Further, the step S5 includes:
s51, obtaining data obtained by projecting the data on a normal vector, and obtaining the mean value and the labeling difference of two data types of accidents and normal work:
wherein N isAThe number of samples in the category y is 1; n is a radical ofBThe number of samples in the category y-1; mu.sBFor data of accidents at w*Mean value of the data obtained after vector axis projection; mu.sANormal data for operation at w*Mean value of the data obtained after vector axis projection;Anormal data for operation at w*Standard deviation of data obtained after vector axis projection;Bfor data of accidents at w*Standard deviation of data obtained after vector axis projection;
s52, predicting the anchor bolt support roadway risk:
let xAFor the sum of sample data for all y ═ 1, ZAIs xAAt w*Projection of the vector axis;
let current data be xc,Zc=w*xc;
Then the current bolting roadway risk degree V is:
when wxc≤μA+AWhen the risk degree V is 0;
when wxc≥μB-BThe risk V is 1;
when mu isA+A≤wxc≤μB-BThe risk V is:
wherein,
H(ZC|ZA) To give at a given zAUnder the condition of ZCThe conditional entropy of (a);
H(μB|ZA) To give at a given zAUnder the condition ofBThe conditional entropy of (a);
finally, the risk degree V is a number ranging from 0 to 1, the closer the risk degree V is to 0, the smaller the risk degree is, the closer the risk degree V is to 1, the larger the risk degree is, and a user can decide preventive maintenance and early protection according to the magnitude of the risk degree V.

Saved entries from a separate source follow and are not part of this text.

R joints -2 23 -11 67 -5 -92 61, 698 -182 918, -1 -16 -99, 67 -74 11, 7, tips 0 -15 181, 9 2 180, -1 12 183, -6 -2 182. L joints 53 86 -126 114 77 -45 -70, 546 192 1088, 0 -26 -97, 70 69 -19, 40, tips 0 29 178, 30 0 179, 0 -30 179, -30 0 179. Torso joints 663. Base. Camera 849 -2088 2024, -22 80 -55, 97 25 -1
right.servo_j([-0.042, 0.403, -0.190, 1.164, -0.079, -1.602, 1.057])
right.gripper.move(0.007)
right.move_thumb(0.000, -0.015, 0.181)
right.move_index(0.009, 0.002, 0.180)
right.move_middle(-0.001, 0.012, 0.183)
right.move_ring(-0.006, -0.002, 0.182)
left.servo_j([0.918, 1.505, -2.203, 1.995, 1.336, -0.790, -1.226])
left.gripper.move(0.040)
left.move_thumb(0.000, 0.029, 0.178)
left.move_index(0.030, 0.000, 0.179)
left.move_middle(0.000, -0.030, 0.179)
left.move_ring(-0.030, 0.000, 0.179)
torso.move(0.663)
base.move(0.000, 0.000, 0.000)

Further, the step S6 includes:
s61, when the risk degree V is larger than gamma, starting early warning;
wherein gamma is an early warning threshold value, the range of the early warning threshold value gamma is 0.3-0.4, and a user can independently select the threshold value setting in the range;
the value range of the early warning threshold gamma is reasonable, and a compromise is well made between false alarm avoidance and false alarm avoidance.
S62, predicting the roof fall occurrence time:
T=(1-V)T0;
wherein,
t is the time which starts to time from the current data recording time and predicts the time of roof fall;
T0the working time is estimated for the reference when the current anchor rod supporting structure works normally, and the working time can be estimated and set by experts or experienced personnel according to actual conditions.
The above embodiments are described in further detail to solve the technical problems, technical solutions and advantages of the present invention, and it should be understood that the above embodiments are only examples of the present invention and are not intended to limit the present invention, and any modifications, equivalent substitutions, improvements and the like made within the spirit and principle of the present invention should be included in the protection scope of the present invention.